Our arrogance as post-empire toffs is backfiring - there is a chance that within the next 10 years we could be a lesser developed nation in comparisson to the majority - countries like China far outstripping us as the global powerhouses, politically and economically. Fact is we are already becoming something of a colony for a number of countries like Poland, Pakistan and Somalia who have such numbers gathered in the UK that their culture has influenced and integrated with ours to the point we know see our British identity not as a clear, distinct culture but we can only understand it in terms of being multi-cultural, inclusive and post-modern. Don't get me wrong, I also am embracing this new British identity. There once was a time when the UK had that strong singular culture - but those days are gone, we must now look at what we have as not worse, just different - and good. I would like to have a strong singular culture (like many Eastern cutures still do) but I can't - so I won't cry over it. So in that sense, who cares about my country? Let the world become one country full of a thousand different cultures intermixing and standing side by side... At least that would be a more honest situation than our current suspicion and intimidation. Does it not (with slight despair) remind you of the situation in Genesis 11(?) when 'Man' became so advanced they started building a tower right up into the heavens?

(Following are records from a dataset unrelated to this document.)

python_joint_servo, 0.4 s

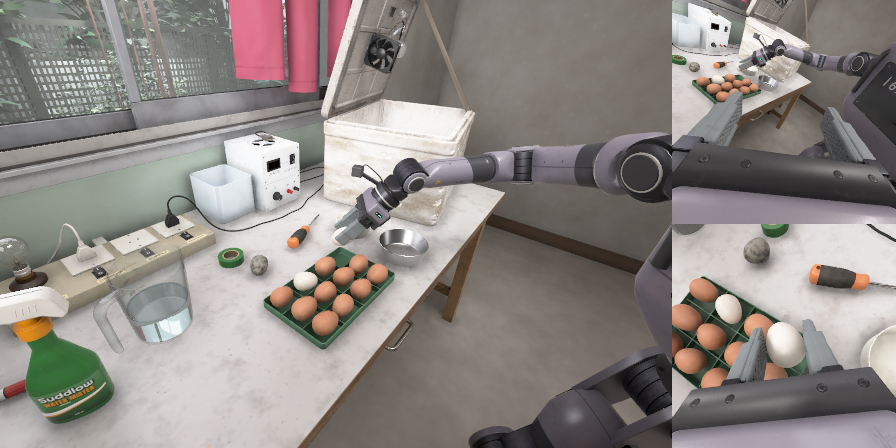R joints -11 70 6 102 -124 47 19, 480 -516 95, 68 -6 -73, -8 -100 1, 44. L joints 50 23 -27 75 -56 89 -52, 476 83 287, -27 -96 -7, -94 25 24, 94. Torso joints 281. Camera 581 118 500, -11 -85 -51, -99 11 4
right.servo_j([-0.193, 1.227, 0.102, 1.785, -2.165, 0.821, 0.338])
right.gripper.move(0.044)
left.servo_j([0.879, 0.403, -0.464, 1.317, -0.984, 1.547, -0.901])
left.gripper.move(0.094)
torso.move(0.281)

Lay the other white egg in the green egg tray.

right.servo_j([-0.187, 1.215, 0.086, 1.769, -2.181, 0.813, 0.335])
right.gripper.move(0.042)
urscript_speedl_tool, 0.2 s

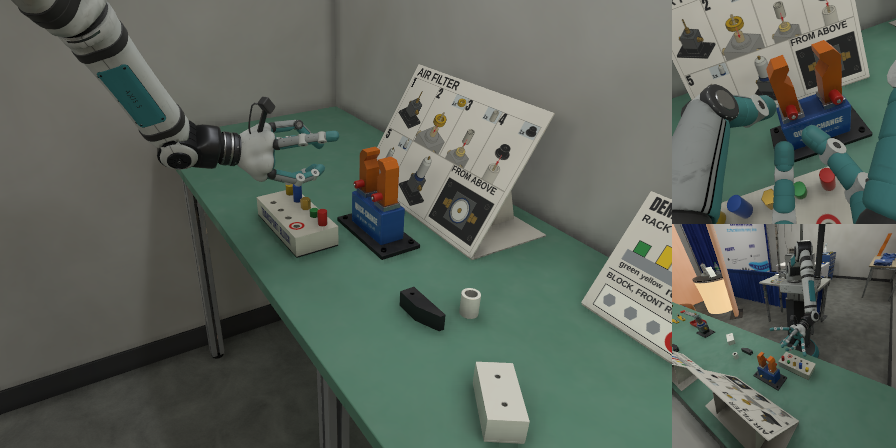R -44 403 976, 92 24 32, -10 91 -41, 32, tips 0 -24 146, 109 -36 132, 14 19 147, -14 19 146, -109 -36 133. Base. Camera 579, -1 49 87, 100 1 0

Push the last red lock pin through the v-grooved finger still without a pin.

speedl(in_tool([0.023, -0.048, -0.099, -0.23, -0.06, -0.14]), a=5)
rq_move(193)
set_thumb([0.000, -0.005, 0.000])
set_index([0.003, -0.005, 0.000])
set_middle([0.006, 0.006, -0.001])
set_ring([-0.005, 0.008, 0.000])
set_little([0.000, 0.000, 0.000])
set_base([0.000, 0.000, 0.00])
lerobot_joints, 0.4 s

The Tower of Babel was a warning sign to God - Man had realised it could achieve whatever it set about doing so God confused Man's language and scattered them cross the earth. This is God saying "I made you an intuitive, creative, inventive race - I gave you the intelligence to achieve, but achieving and discovering and innovating is not the aim of life. Yes, I want you to enjoy it as a byproduct of life, but if you are living for progression and advance you are missing the point." Is that good or bad news for us now, 4000 odd years on; as we invent cures for diseases, fly to space and look out to beyond... as we digitise the world, clone living beings, reclaim seas and build huge cities and... construct massive towers...

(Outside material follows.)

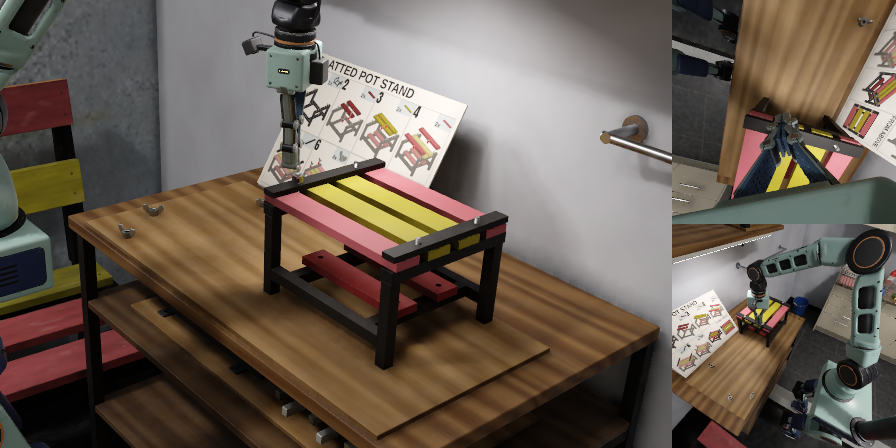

The only thing we can depend on is the only thing that will remain after the credit crunch or whatever happens after the credit crunch has destroyed everything - after we have destroyed ourselves there will still be God. ...Love - living in the community of his self. Her self. It's self.

What a bleak picture. Apocalyptic you could say. Perhaps it will happen that way, or perhaps it will be won over slightly more gently; but one thing is for sure, it is down to the Christians to wake up, shake off the religion and the politics and influence the world with generous love, caring people away from depression, investing in leaders with integrity, leading with purity and justice; serving the unlovely; praying with passion and humility; giving financially; working hard at pointing to Jesus as the only institution that cannot be touched by economic meltdown. What I would love to see more than the credit crunch reversed is a u-turn in the church's own recession - will the real slim christians please stand up? Because if the meltdown happens - we will need Christians to bring us food and Jesus while the £200,000 cars rust in the empty factories.